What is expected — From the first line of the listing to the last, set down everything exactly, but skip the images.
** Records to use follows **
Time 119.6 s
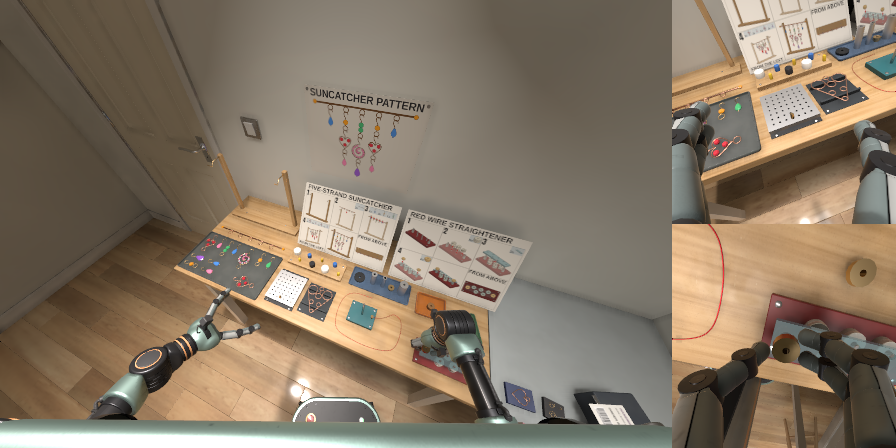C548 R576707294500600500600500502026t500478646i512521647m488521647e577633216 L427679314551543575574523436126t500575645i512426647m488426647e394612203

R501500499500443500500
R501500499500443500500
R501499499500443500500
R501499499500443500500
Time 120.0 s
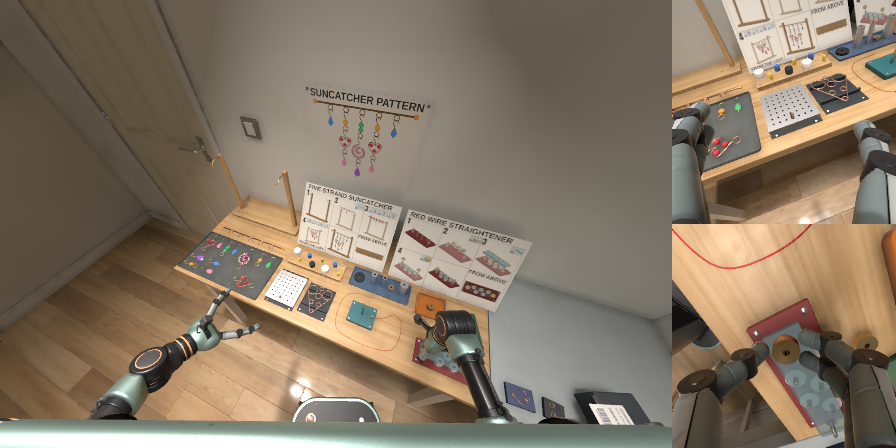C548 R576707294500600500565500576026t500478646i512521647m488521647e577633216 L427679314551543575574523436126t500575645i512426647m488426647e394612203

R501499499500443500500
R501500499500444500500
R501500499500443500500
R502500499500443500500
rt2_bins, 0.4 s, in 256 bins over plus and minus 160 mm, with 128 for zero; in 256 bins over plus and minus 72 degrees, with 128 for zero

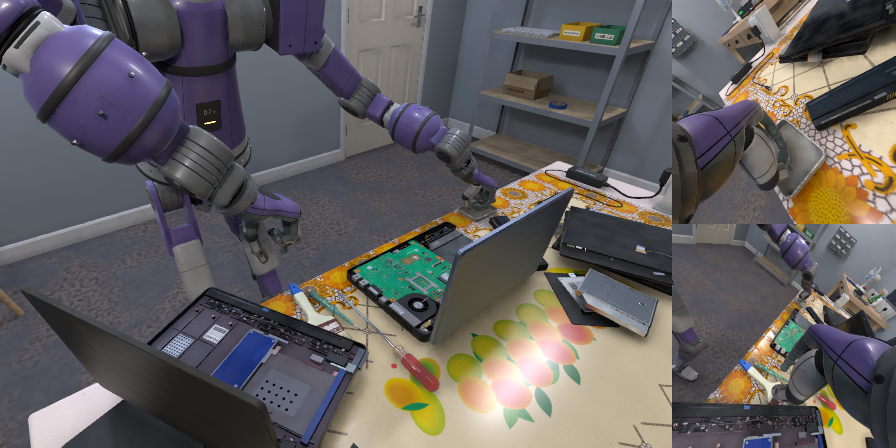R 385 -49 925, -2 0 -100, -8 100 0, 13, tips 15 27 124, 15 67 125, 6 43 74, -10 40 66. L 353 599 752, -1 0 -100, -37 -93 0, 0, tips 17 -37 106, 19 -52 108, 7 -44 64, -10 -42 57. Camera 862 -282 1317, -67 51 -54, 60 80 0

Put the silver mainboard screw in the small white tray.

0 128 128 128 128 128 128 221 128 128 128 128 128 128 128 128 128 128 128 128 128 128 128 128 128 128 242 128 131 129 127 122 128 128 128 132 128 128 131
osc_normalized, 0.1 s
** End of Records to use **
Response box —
Time 119.6 s
C548 R576707294500600500600500502026t500478646i512521647m488521647e577633216 L427679314551543575574523436126t500575645i512426647m488426647e394612203

R501500499500443500500
R501500499500443500500
R501499499500443500500
R501499499500443500500
Time 120.0 s
C548 R576707294500600500565500576026t500478646i512521647m488521647e577633216 L427679314551543575574523436126t500575645i512426647m488426647e394612203

R501499499500443500500
R501500499500444500500
R501500499500443500500
R502500499500443500500
rt2_bins, 0.4 s, in 256 bins over plus and minus 160 mm, with 128 for zero; in 256 bins over plus and minus 72 degrees, with 128 for zero

R 385 -49 925, -2 0 -100, -8 100 0, 13, tips 15 27 124, 15 67 125, 6 43 74, -10 40 66. L 353 599 752, -1 0 -100, -37 -93 0, 0, tips 17 -37 106, 19 -52 108, 7 -44 64, -10 -42 57. Camera 862 -282 1317, -67 51 -54, 60 80 0

Put the silver mainboard screw in the small white tray.

0 128 128 128 128 128 128 221 128 128 128 128 128 128 128 128 128 128 128 128 128 128 128 128 128 128 242 128 131 129 127 122 128 128 128 132 128 128 131
osc_normalized, 0.1 s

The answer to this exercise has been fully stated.